Here is a small example that shows how the activation record is
created when a procedure is called:
var time = 0;
proc tock(n):
var m = 2;
time = time + (m + n) # (*)
end;
tock(3)
At point (*), just before the call to tock finishes, the configuration
looks like this:
At this point, the active namespace is δ, tock's activation record.
tock's global variables are found from (δ, 'parent'), that is,
at the namespace labelled
α,
When the call finishes, the stack pops, and the active namespace
reverts to α.
Here is a second example, a parameterized class:
class clock(init, increment): { var time = init;
proc tick():
time = time + increment;
proc reset(what):
var w = what + increment;
time = w #(**)
}
var j = new clock(3, 1);
j.reset(0)
The semantics of class declaration and invocation work the same as a procedure's.
Here is
a snapshot of this program, at (**), just before j.reset(0) returns:
The static chain for the call j.reset(0) is the sequence of parent links
starting from σ.
Notice the namespace that retains the values of init and increment,
which were bound when the object was constructed and must be saved for
the use of tick and reset.
Java/C# do not allow parameters to classes (instead, they use
parameterized constructor methods), but it is no problem to
implement them.
Again, no new semantic machinery is required.
Here is the
semantics for parameterized procedures.
===================================================
Declaration[[ proc I1 ( I2 ) : C ]]
== bind(top(), I1, alloc{'type' = 'proc, 'param'= I2,
'code'= [[ C ]], 'parent'= top()} )
### returns a tuple of the parameter name, command, and static link:
findClosure(label, (handle,name)) ==
let clhandle = find (handle,name)
if label == find(clhandle, 'type') :
(find(clhandle, 'param'), find(clhandle, 'code'), find(clhandle, 'parent'))
else : raise Exception
Command[[ L ( E ) ]] ==
let (paramname, code, parentlink) = findClosure('proc', Lefthandside[[ L ]])
push(alloc{paramname = Expression[[ E ]], 'parent' = parentlink})
Command code
pop()
===================================================
You should write a similar
semantics for a parameterized class.
begin D in C endThe semantics of the command block goes like this: a new namespace is allocated, into which D's bindings are placed; C uses the namespace, after which the namespace is deactivated:
For commands, the semantics looks like this:
Command[[ begin D in C end ]] == push(alloc{'parent' = top()})
Declaration[[ D ]]
Command[[ C ]]
pop()
The semantics ensures that declarations, D, as well as any
declarations constructed within C are deposited in a local
namespace. This ensures privacy --- no code outside of the
begin ... end can directly reference the bindings made in the block.

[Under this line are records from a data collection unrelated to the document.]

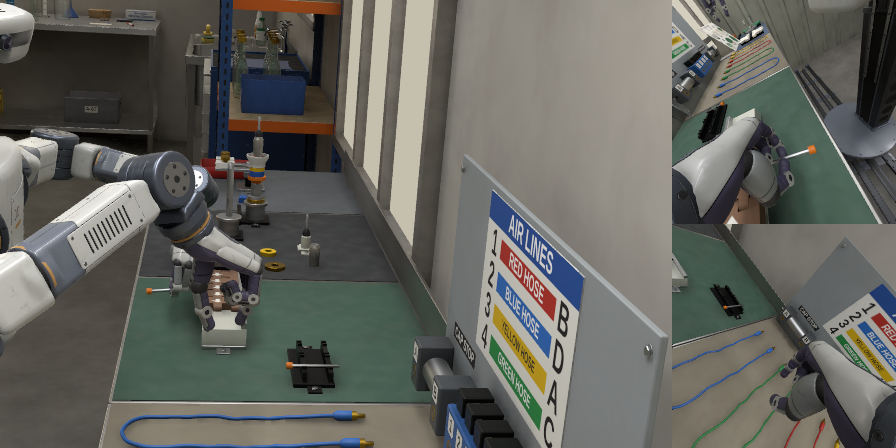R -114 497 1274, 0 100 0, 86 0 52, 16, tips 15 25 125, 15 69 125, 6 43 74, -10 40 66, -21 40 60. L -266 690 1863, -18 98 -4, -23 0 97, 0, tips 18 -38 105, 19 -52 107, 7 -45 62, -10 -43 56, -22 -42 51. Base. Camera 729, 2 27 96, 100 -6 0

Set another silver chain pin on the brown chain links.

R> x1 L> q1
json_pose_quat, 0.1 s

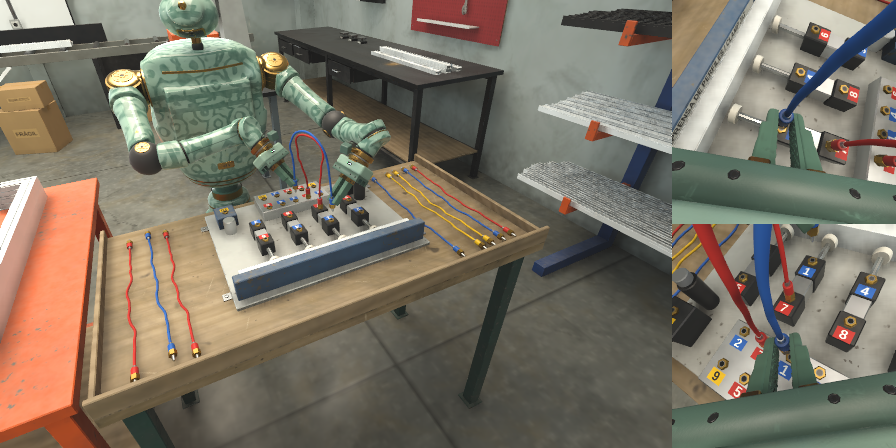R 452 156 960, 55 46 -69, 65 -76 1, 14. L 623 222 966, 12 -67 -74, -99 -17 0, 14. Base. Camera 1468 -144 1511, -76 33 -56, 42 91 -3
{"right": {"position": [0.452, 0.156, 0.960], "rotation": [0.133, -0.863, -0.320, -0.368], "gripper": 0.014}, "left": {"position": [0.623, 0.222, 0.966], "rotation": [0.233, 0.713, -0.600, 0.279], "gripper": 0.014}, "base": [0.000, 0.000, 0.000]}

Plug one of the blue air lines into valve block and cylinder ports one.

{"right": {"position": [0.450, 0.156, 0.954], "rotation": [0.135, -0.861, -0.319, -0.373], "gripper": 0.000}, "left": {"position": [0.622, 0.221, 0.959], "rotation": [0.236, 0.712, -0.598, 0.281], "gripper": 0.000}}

The format works especially well for templates, and it is the origin
of ``private fields'' in classes:
===================================================
T ::= { C } | private D in T | L ( E )
Template[[ private D in T ]] == push(alloc{'parent' = top()})
Declaration[[ D ]]
let han = Template[[ T ]]
pop()
han
===================================================
Example:
var clock = new private var time = 0 in
{ proc tick(n): time = time + n end }
clock.tick(1) # time cannot be referenced directly here
No new semantic machinery is required.
Other phrase forms can use blocks, but
modern languages often marry blocks
to parameterized abstracts, so that the private declarations
are treated like extra parameter bindings. This approach works
fine for straightforward examples, like this one:
class clock(init, increment)
private var time = init :
{ proc tick(): time = time + increment end;
proc reset(what): time = what end
}
An activation, like var c = new clock(0,2),
would construct a two-namespace object, where one namespace
holds init = 0, increment = 2,
and time = 0, and another holds the handles to the closures named by
tick and reset.
The example establishes a correspondence to this code fragment,
which uses a template-block:
var c = new private var init = 0; var increment = 2; var time = init in
{ proc tick(): time = time + increment end;
proc reset(what): time = what end
}
Tennent remarked there should be a ``correspondence principle''
in the semantics between declaration and parameter binding --- the semantical
effects should be the same.
It is easy to modify the semantics of parameterized abstracts to store private declarations: For the format, class I1 (I2) private D : T, the semantics of the class declaration is to store within a closure all of I2, D, and T. The semantics of the class's call, L(E), is to locate the closure named by L's L-value, allocate a new namespace, insert into it I2 bound to E's value, push the namespace, evaluate D (its bindings will be deposited into the new namespace), and then evaluate T (which allocates a namespace for the ``public fields'' of the object. At conclusion, the namespaces are popped from the activation stack.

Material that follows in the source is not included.